Dankzij Dura Vermeer en de medewerking van de projectmanager van Dura Vermeer voor het project ‘Vervanging Viaduct A1-Hoog Burel’ is het gelukt om een gastproject te verkrijgen, zie pagina 'Opsplitsing fase 2' Via het netwerk van de hoofdconstructeur van RHDHV, de relatie van Vlasman en de contacten van de Technisch Manager van Rijkswaterstaat was de aannemerscombinatie Herepoort bereid om mee te werken om donorproject te worden, zodat er een nieuwe match gemaakt kon worden.
De ervaring leert dat het goed mogelijk is om een gast- en donorproject te matchen. De voorkeur heeft het als het donorproject leveringszekerheid kan geven en als het gastproject bereid is om het ontwerp optimaal aan te passen aan de vrijkomende liggers. Dat wil zeggen: door de overspanningen af te stemmen op de maximale lengtes van de beschikbare liggers waarmee de constructieve veiligheid kan worden geborgd.
Geadviseerd wordt dat in trajecten zoals SBIR, Rijkswaterstaat blijft anticiperen op ontwikkelingen in langlopende projecten. Het is heel vervelend als projecten niet doorgaan terwijl ze bereid waren om als pilotlocatie te fungeren. Maar dat betekent dat in het netwerk van Rijkswaterstaat eerder naar alternatieven gezocht moet worden. En dat van bovenaf rugdekking wordt gegeven in plaats van een opdrachtnemer in een kwetsbare positie, innovatieve duurzame oplossingen in te laten brengen na het sluiten van het contract. Omdat procedures binnen Rijkswaterstaat lang duren, dienen deze vroegtijdig opgestart te worden.
Voor matchmaking zijn financiën en risicoverdeling erg belangrijk. Nu waren tijdens de SBIR-pilot, alle partijen (ook buiten het consortium Liggers2.0) bereid om enkel tegen vergoeding van de kosten mee te werken.
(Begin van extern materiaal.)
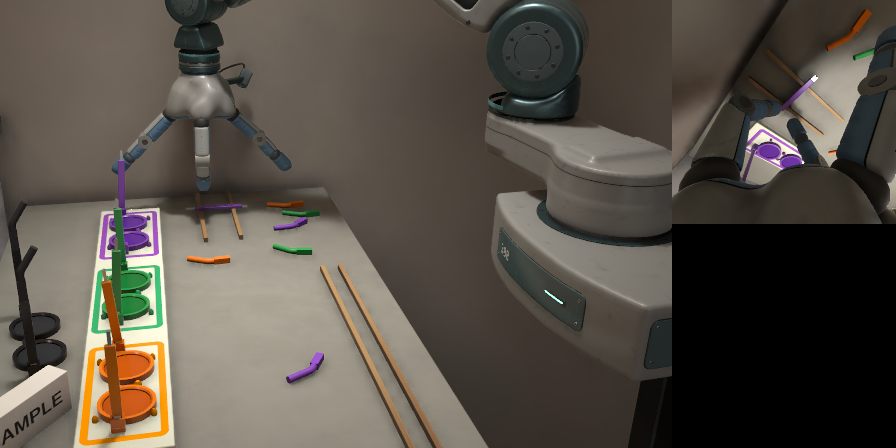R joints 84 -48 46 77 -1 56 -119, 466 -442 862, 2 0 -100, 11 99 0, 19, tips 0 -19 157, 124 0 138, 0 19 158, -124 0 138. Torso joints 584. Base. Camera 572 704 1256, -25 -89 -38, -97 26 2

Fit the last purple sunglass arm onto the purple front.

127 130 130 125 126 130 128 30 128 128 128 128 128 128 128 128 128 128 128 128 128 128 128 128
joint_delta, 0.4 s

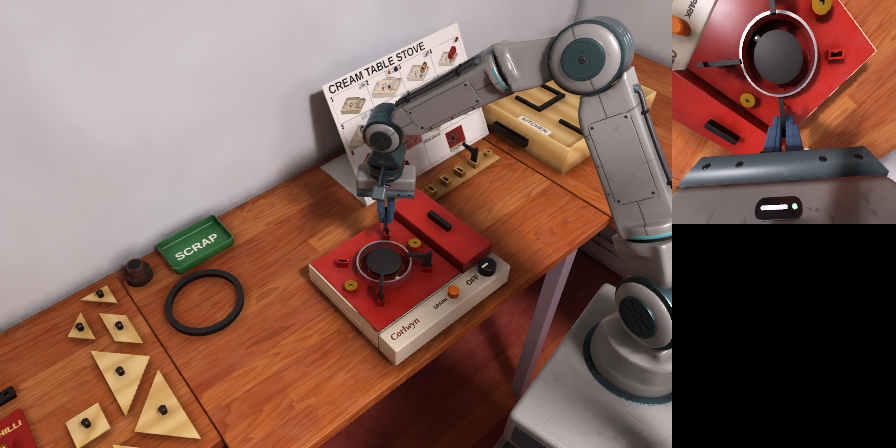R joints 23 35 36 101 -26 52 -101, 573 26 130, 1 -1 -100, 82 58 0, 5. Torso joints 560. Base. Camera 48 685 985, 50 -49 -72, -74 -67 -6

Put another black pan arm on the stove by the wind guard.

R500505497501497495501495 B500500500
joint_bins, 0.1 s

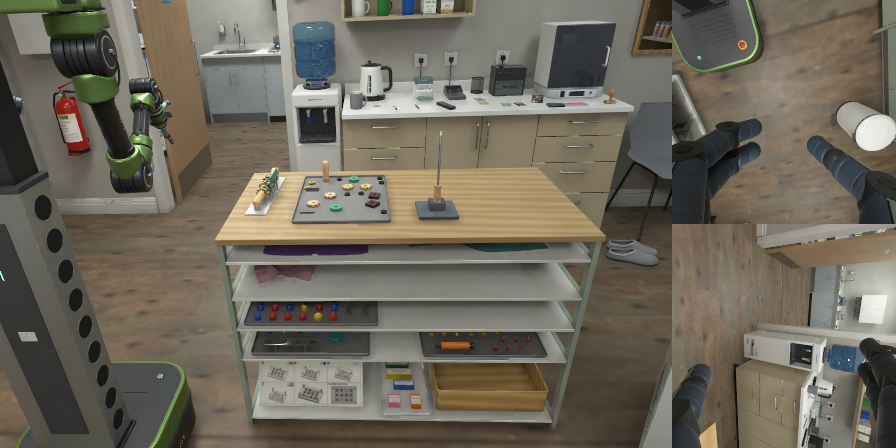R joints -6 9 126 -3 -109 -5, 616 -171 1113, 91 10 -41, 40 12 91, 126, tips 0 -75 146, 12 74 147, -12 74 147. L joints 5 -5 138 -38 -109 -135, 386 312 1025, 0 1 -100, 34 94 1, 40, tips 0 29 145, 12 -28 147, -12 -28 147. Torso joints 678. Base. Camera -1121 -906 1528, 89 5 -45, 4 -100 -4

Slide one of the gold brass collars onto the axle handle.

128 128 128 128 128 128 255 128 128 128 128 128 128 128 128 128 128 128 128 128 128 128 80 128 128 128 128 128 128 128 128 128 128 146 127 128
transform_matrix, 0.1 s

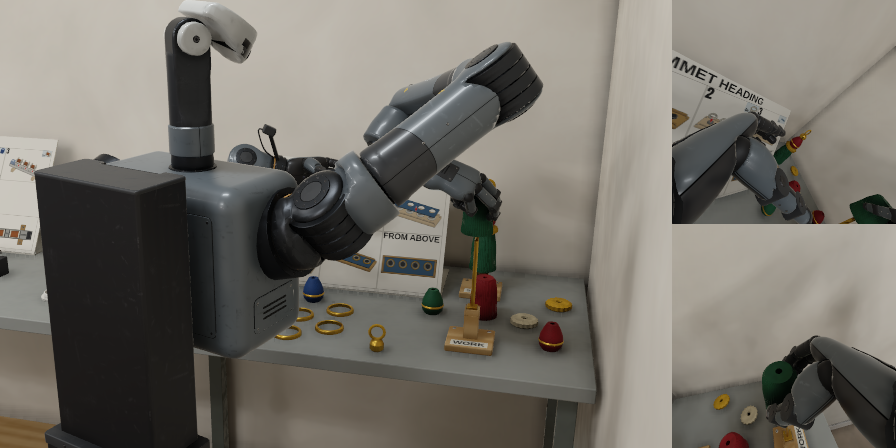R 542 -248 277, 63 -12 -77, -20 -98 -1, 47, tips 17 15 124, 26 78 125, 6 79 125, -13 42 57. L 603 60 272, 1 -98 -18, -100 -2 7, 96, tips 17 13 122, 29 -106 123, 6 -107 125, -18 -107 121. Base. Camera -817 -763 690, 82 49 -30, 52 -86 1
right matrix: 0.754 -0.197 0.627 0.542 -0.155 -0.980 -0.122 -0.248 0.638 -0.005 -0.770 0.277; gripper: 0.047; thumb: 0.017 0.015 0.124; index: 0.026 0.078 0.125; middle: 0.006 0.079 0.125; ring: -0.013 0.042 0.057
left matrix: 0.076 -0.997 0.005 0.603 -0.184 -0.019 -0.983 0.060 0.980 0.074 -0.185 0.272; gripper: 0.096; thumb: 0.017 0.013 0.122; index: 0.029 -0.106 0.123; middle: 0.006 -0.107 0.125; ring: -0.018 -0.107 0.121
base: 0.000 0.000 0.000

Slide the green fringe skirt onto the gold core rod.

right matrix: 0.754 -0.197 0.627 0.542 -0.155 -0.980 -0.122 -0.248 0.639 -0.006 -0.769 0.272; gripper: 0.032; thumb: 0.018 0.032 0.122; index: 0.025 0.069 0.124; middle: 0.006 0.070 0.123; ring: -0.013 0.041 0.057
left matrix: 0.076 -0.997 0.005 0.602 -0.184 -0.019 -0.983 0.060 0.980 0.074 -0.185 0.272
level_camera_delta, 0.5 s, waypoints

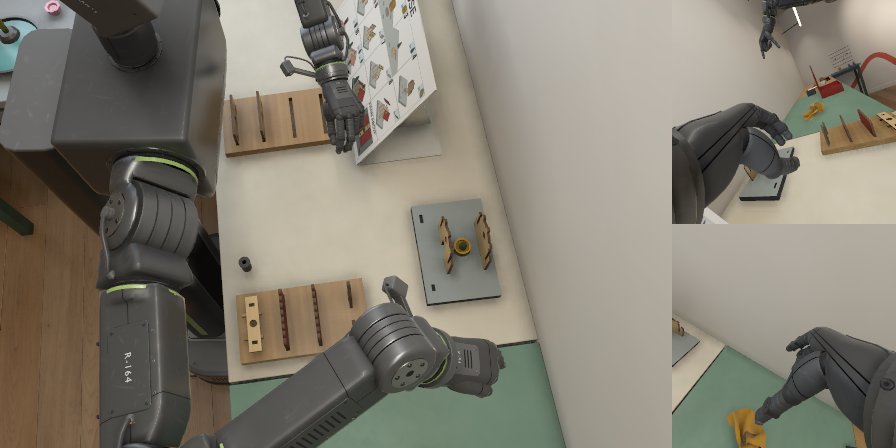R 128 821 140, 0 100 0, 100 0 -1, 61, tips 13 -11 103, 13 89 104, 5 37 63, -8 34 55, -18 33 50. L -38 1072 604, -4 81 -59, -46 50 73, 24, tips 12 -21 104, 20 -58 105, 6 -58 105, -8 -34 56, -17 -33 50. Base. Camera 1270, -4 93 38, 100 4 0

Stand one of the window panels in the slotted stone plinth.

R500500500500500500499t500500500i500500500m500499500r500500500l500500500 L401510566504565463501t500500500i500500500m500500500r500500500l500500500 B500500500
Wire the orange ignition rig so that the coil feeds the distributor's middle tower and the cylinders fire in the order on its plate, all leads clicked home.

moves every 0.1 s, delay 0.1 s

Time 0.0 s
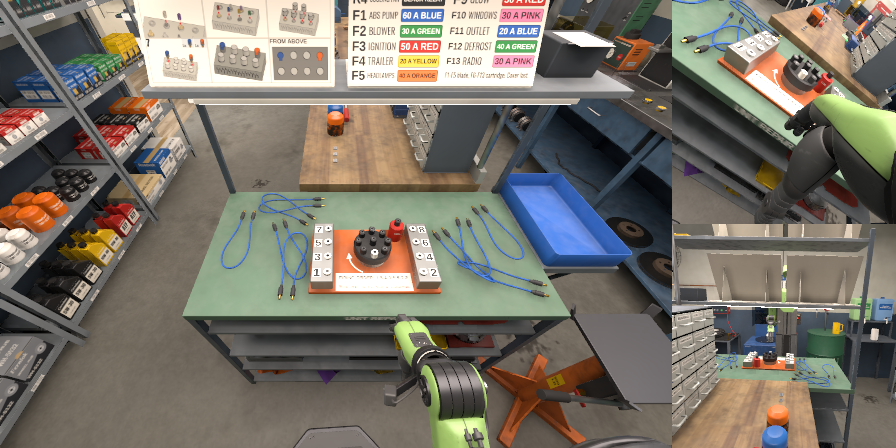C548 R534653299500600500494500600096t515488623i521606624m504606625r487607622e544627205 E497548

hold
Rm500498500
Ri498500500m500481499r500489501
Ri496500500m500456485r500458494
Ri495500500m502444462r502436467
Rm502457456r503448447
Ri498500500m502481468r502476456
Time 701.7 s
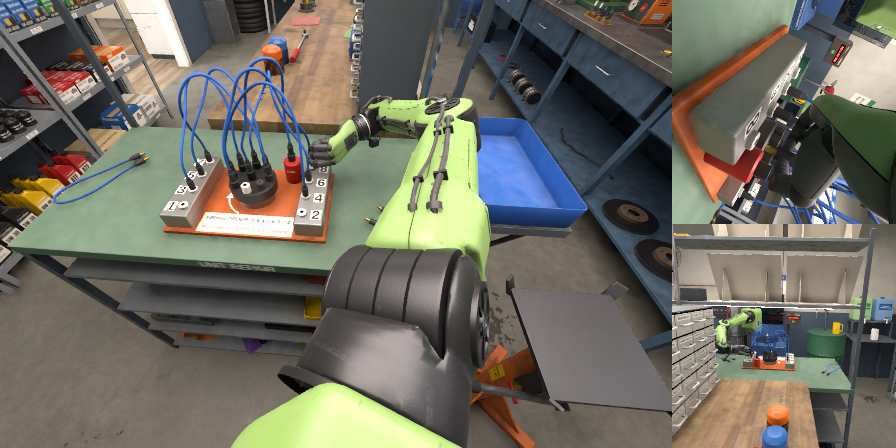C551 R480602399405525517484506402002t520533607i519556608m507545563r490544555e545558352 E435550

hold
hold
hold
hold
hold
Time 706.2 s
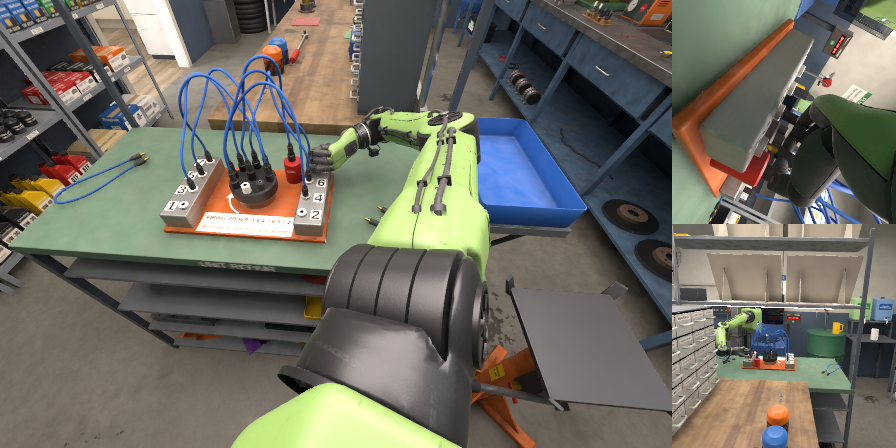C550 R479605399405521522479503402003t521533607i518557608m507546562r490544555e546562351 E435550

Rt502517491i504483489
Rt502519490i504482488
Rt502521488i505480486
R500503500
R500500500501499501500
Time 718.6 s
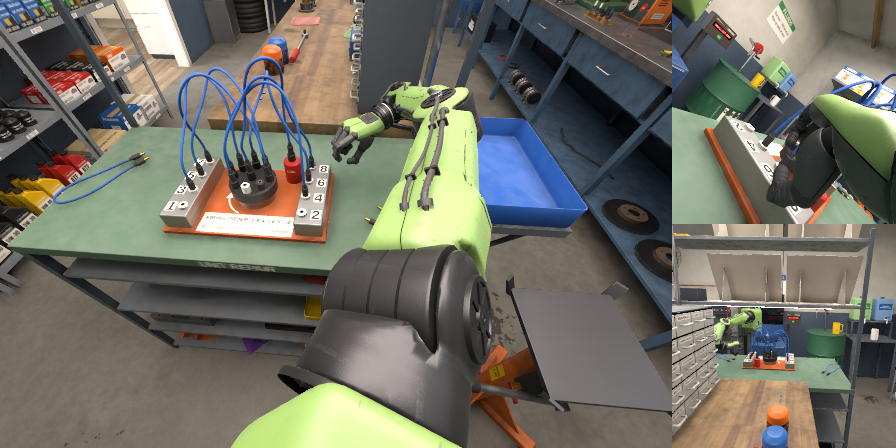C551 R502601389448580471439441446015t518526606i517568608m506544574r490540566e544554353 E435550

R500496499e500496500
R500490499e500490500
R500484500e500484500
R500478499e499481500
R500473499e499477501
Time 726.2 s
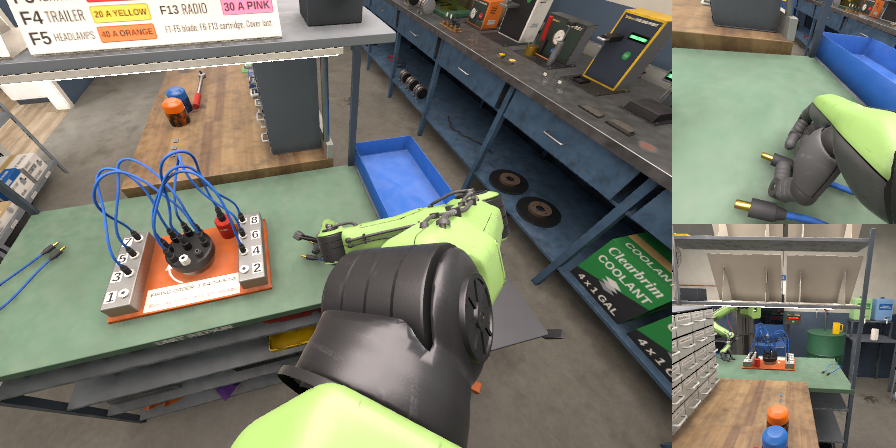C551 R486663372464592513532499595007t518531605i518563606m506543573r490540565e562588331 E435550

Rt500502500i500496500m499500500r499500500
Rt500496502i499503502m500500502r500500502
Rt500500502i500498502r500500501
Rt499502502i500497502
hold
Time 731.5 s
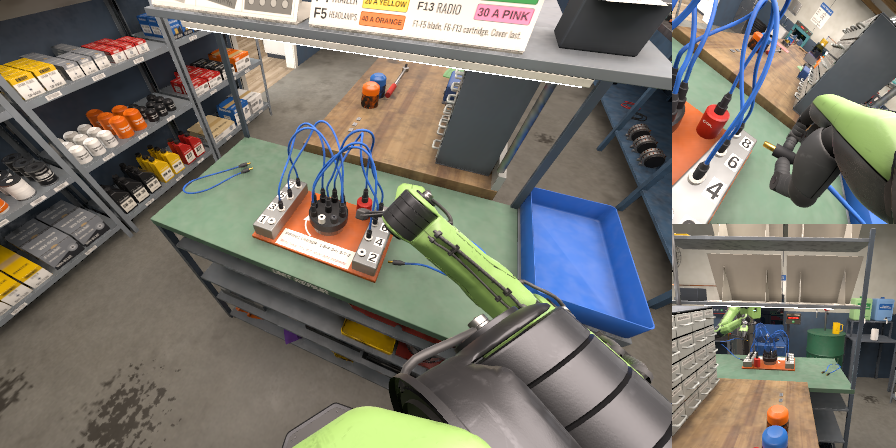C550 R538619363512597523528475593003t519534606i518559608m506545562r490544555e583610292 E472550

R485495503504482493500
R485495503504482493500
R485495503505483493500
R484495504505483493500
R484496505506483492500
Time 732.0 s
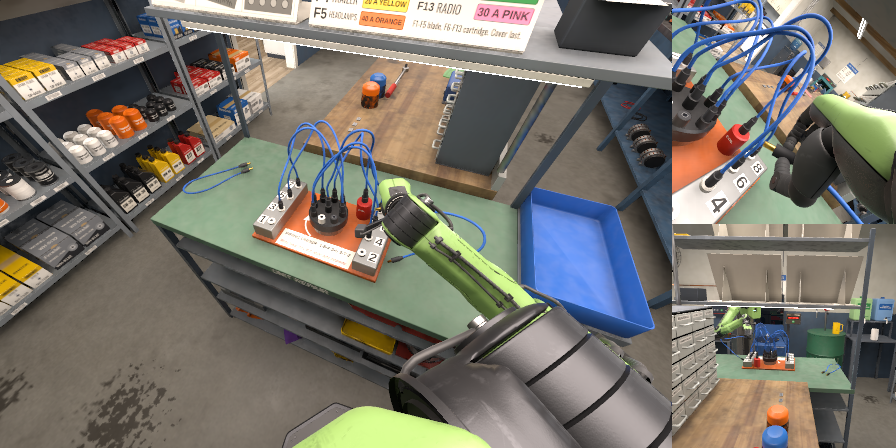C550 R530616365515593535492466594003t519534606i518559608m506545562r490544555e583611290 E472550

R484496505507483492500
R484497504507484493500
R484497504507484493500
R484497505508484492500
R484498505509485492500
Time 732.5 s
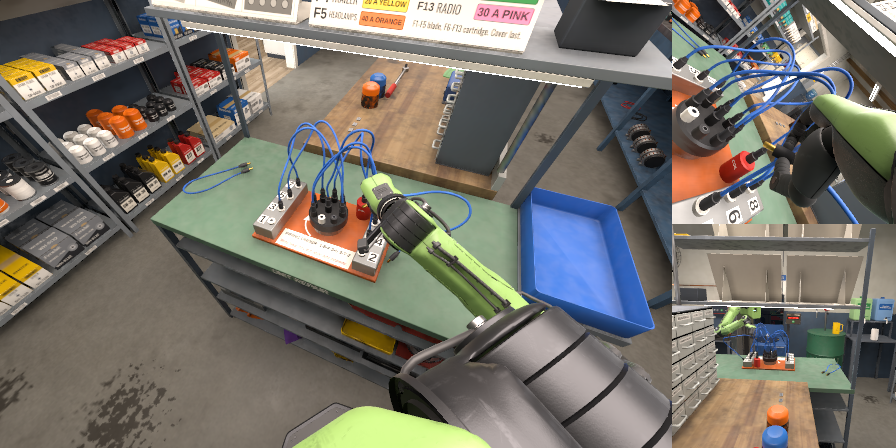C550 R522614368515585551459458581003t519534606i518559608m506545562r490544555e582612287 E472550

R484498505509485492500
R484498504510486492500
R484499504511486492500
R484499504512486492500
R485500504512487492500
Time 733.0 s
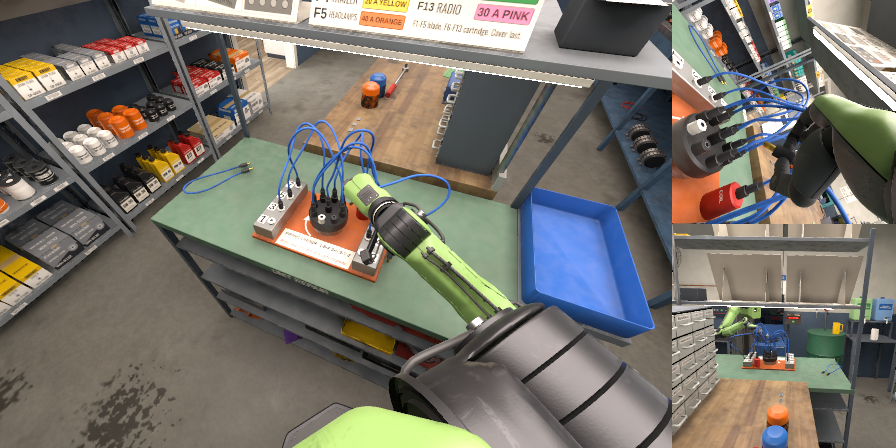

Als partijen commerciëler worden, Rijkswaterstaat geld zou gaan vragen voor de liggers dan is het de vraag of vaker liggers hergebruikt gaan worden.
Rijkswaterstaat dient de waarde te bepalen wat betreft hergebruik van de liggers in kader van de ambitie 2030 en 2050. Aan te geven welke risico’s en garanties bij Rijkswaterstaat blijven en welke een marktpartij moet afdekken. Anders is het voor een commerciële partij moeilijk om een betrouwbare businesscase te maken. Zeker als hier investeringen mee gemoeid zijn, wat betreft inrichten van opslaglocaties en locaties waar gemodificeerd kan worden. Het helpt als Rijkswaterstaat aangeeft hoe men hergebruik wil financieren en stimuleren en welk deel van de liggers men zelf wil opslaan en modificeren. Het helpt ook als Rijkswaterstaat duurzame oplossingen voorschrijft. Daarnaast helpt het als vanuit het Transitiepad Kunstwerken van Rijkswaterstaat, matchmaking tussen de verschillende projecten wordt afgedwongen. Daarnaast moet Rijkswaterstaat bereid zijn dat de liggers uit het Rijkswaterstaat Areaal hergebruikt worden bij lagere overheden.
Bij meer aanbod is het mogelijk om beter te matchen op het gebied van tijd en plaats voor hergebruik van de liggers in de gastprojecten.
Matchmaking is mogelijk, maar kan eenvoudiger gaan als de contracten hier beter op worden voorbereid. Het is nu mogelijk geweest door de bereidwilligheid van een groot aantal partijen en goede samenwerking en financiële dekking vanuit de SBIR-innovatie.